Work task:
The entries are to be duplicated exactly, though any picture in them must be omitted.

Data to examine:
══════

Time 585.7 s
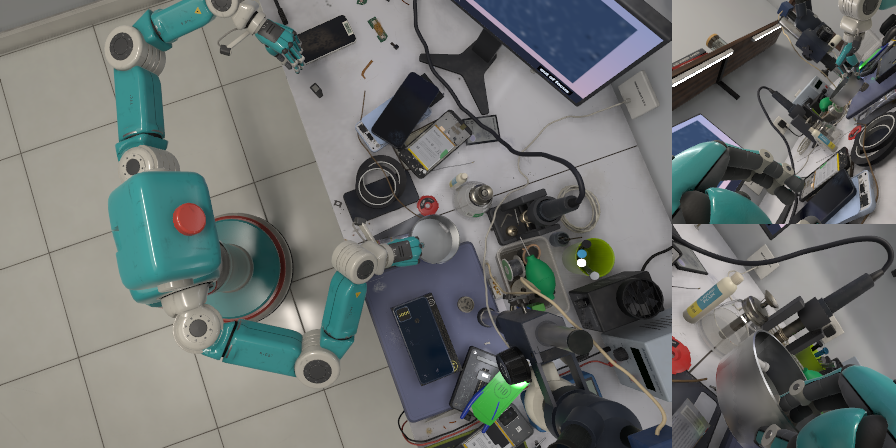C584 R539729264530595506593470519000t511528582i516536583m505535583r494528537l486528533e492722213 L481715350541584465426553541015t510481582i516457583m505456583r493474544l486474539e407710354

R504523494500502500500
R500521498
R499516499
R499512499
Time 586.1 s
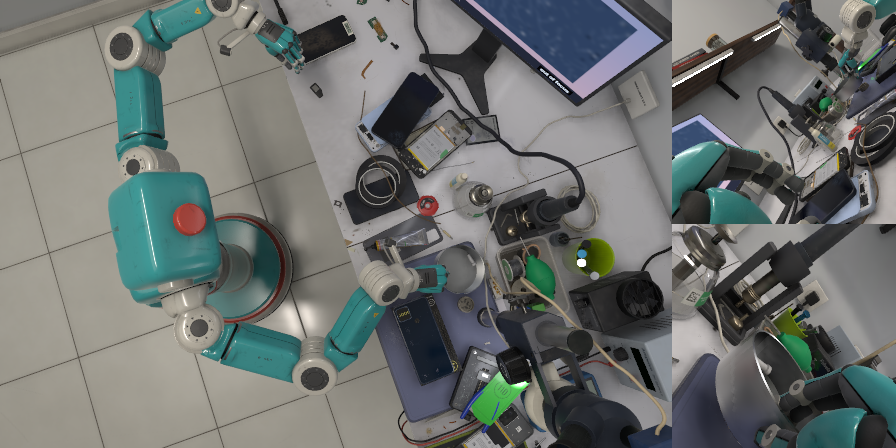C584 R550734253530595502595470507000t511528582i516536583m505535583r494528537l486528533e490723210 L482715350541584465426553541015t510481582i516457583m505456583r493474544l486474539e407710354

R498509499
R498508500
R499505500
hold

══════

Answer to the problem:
Time 585.7 s
C584 R539729264530595506593470519000t511528582i516536583m505535583r494528537l486528533e492722213 L481715350541584465426553541015t510481582i516457583m505456583r493474544l486474539e407710354

R504523494500502500500
R500521498
R499516499
R499512499
Time 586.1 s
C584 R550734253530595502595470507000t511528582i516536583m505535583r494528537l486528533e490723210 L482715350541584465426553541015t510481582i516457583m505456583r493474544l486474539e407710354

R498509499
R498508500
R499505500
hold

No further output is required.